The swell in the academic ranks over recent decades has provided excellent conditions to establish a new understanding of quality. Simple, transparent, fair, and seemingly reliable criteria for evaluating researchers and research have emerged: the already mentionned JIF, the h-index, which indicates a researcher’s citation record, and the number of externally funded projects. 


The JIF, which is extremely popular in many areas of science, is a striking example of how assessing research quality has transitioned radically away from a focus on content to embrace a surrogate metric: If you publish in a journal with a high JIF rating, your work is associated with high quality. A high rating is rewarded with research funding and tenured positions. In other words, it makes it easier to climb the echelons of the academic system, but it ignores the fact that the JIF only really rates the popularity of a particular journal and subject. In addition, 80 percent of the citations in Nature and similar publications come from only 20 percent of the articles (including reviews). 


In the 1980s, the diversification of disciplines, the number of researchers, and their output reached a tipping point.It became increasingly difficult to judge quality based on the content of the research. 


Consequently, the vast majority of articles in these journals, often referred to as “glam” journals, do not attract more citations than those merely published in journals that have been at best rated as good or have no rating at all. Use of the JIF today brings to mind a rule formulated by British economist Charles Goodhart: “When a measure becomes a target it ceases to be a good measure.” 

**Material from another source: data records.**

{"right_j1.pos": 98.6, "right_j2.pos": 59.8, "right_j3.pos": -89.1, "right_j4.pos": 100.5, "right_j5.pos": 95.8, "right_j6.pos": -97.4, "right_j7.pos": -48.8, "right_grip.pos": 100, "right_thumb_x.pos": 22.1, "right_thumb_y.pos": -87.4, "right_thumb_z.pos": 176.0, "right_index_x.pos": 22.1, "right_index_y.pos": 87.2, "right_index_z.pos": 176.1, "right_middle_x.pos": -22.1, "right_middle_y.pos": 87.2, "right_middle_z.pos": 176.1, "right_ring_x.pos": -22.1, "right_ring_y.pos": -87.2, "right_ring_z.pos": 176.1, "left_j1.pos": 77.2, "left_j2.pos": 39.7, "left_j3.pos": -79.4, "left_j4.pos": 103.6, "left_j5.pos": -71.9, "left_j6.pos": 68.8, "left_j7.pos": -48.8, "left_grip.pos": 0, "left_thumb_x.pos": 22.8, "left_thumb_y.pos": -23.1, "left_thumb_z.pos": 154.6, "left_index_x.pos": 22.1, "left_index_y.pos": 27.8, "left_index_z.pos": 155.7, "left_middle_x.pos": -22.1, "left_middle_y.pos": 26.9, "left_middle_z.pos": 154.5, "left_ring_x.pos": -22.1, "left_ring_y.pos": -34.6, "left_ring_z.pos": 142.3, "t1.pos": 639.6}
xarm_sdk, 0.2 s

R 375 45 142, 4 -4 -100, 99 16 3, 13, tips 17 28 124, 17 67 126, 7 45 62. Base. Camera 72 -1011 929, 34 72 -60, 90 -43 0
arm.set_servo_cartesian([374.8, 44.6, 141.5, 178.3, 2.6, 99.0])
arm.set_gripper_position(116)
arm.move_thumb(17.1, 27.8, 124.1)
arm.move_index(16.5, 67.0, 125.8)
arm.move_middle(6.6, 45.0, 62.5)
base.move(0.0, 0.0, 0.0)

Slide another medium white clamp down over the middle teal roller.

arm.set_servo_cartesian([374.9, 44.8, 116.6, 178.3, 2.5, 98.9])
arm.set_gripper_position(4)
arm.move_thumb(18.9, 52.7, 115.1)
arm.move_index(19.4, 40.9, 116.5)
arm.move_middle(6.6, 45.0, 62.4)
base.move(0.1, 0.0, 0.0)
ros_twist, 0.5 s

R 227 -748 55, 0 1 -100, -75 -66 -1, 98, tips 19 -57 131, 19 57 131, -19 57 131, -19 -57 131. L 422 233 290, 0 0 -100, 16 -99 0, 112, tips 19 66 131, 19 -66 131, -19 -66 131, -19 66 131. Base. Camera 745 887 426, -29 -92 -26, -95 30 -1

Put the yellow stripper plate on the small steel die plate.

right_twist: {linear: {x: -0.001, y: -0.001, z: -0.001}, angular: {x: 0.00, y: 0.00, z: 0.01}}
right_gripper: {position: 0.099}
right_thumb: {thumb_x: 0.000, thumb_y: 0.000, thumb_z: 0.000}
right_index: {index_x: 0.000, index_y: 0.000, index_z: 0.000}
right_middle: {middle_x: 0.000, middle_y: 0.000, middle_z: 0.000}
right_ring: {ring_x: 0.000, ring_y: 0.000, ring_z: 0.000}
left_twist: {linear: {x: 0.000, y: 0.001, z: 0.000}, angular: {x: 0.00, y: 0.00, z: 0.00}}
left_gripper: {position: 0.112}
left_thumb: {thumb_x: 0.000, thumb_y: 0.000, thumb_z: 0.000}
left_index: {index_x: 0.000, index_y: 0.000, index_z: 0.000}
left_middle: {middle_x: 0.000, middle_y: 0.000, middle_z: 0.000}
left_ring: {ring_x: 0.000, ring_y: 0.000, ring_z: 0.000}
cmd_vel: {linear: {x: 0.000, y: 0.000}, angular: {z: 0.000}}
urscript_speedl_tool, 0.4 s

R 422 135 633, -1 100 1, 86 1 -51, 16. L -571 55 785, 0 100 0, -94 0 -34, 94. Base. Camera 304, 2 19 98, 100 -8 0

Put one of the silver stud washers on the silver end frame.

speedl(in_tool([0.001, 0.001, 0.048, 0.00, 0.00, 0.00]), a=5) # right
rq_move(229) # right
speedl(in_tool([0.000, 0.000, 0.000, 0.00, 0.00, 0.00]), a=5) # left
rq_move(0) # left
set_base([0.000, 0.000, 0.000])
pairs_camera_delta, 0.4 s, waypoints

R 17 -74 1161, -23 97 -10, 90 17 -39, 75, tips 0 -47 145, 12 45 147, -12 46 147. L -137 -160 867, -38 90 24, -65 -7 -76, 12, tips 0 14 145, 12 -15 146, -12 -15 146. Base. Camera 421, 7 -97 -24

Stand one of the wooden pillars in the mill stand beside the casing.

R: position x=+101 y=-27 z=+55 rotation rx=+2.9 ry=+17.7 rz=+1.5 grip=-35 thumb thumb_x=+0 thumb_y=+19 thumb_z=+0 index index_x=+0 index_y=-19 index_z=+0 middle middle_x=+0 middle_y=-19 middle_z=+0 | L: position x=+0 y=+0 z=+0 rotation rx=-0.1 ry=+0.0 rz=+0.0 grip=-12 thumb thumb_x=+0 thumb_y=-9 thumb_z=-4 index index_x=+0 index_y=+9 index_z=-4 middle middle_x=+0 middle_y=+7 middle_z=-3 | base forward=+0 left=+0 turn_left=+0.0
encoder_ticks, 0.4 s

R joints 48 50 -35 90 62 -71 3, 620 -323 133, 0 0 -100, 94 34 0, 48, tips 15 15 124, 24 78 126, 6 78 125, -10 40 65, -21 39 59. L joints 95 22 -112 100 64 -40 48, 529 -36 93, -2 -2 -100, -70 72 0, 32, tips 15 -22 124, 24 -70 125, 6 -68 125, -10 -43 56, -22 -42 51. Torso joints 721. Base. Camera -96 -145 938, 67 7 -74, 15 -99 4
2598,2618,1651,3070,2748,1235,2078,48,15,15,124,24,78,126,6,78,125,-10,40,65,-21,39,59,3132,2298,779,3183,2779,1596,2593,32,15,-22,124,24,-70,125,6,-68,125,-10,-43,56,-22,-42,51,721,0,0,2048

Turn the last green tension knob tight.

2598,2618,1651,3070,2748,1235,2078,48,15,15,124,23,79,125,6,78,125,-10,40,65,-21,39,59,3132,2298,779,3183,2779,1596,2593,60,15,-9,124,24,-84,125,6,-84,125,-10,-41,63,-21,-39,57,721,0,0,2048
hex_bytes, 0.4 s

We cannot turn back the hands of time; the expansion of science and indeed its industrialization have moved us a long way forward in our quest to understand what binds the world together at its essence. Nonetheless, it is important that we identify and reject systematic negative developments that affect our understanding of quality and nourish the illusion that it can be objectively measured. Conversely, we must support and reward those who develop and test strategies that once again focus on substantive “qualities” such as methodological expertise, reproducibility, originality, integrity, and transparency, rather than merely limiting ourselves to a few abstract numbers for the sake of convenience.